COMMENT PRÉPARER UN ENTRETIEN D’EMBAUCHE APRÈS UNE LONGUE MALADIE ?

Vous vous sentez prêt•e, vous avez envie de reprendre le travail, vous êtes motivé•e, ce poste vous intéresse. Vous avez déjà refait votre CV en valorisant les compétences et expériences en lien avec votre nouveau projet professionnel en y intégrant les soft skills ou compétences douces acquises pendant la maladie et avez décroché un entretien. Comment le préparer ? Dire ou ne pas dire sa maladie ? Comment se valoriser ? Découvrez les conseils d’Anne-Laure et Laurence, coachs en développement professionnel et consultantes Wecare@Work.

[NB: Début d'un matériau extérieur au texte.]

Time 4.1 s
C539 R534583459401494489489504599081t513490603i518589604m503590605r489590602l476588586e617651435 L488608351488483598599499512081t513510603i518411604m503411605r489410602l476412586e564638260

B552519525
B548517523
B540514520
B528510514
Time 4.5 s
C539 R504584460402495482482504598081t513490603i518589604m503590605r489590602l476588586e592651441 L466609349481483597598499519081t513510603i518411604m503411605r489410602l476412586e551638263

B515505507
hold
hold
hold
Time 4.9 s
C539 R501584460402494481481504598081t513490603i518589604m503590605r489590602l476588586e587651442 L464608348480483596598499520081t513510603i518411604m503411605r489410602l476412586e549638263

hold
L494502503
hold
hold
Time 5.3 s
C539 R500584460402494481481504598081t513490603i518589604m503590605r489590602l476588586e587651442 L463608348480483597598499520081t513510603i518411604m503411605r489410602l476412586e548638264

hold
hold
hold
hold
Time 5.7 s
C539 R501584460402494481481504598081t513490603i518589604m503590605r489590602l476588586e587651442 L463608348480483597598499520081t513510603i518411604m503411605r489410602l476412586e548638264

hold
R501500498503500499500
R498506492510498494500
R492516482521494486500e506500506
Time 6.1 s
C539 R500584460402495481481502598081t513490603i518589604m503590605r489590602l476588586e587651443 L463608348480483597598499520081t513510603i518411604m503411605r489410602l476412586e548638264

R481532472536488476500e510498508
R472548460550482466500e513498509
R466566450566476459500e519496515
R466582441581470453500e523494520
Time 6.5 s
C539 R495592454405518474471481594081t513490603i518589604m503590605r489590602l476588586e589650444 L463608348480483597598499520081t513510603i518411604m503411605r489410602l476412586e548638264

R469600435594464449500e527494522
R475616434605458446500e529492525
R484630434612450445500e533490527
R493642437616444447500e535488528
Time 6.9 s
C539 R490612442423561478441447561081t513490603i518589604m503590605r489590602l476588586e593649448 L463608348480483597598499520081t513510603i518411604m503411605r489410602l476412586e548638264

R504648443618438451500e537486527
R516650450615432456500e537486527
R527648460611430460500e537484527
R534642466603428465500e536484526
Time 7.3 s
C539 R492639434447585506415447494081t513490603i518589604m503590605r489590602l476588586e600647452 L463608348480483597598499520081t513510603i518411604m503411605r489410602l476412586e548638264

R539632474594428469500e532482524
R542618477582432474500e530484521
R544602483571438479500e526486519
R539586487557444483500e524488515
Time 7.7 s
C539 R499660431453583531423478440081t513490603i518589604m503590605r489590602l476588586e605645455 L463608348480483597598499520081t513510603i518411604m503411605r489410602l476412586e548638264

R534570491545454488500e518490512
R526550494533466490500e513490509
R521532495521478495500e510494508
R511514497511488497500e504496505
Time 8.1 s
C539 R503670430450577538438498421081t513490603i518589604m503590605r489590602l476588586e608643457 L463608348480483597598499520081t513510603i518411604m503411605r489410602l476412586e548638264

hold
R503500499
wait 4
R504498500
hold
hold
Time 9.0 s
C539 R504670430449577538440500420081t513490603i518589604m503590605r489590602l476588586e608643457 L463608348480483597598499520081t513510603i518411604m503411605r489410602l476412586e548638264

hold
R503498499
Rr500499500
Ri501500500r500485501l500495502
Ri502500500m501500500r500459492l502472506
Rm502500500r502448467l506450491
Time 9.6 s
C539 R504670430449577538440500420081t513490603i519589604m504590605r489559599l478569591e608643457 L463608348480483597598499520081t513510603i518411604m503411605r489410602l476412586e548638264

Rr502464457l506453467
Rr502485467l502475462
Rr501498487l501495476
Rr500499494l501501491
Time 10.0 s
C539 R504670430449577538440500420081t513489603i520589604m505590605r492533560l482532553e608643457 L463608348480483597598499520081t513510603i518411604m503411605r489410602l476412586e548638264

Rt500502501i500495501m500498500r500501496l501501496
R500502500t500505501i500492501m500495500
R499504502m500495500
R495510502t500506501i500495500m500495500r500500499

Quelles sont les étapes de la préparation ?

Anne-Laure : Avant tout, c’est important de se poser un moment avec soi-même, en toute honnêteté et bienveillance et d’être très clair sur plusieurs points : 

Quelle est ma motivation profonde ?
Serait-elle différente si je n’avais pas été / n’étais pas malade ?

Qu’est-ce qui importe aujourd’hui au sein d’une entreprise ? (valeurs, environnement, organisation, rythme de travail…)
Quel est mon état d’esprit ?
Comment je me sens physiquement et moralement ?
Quelles sont mes limites ?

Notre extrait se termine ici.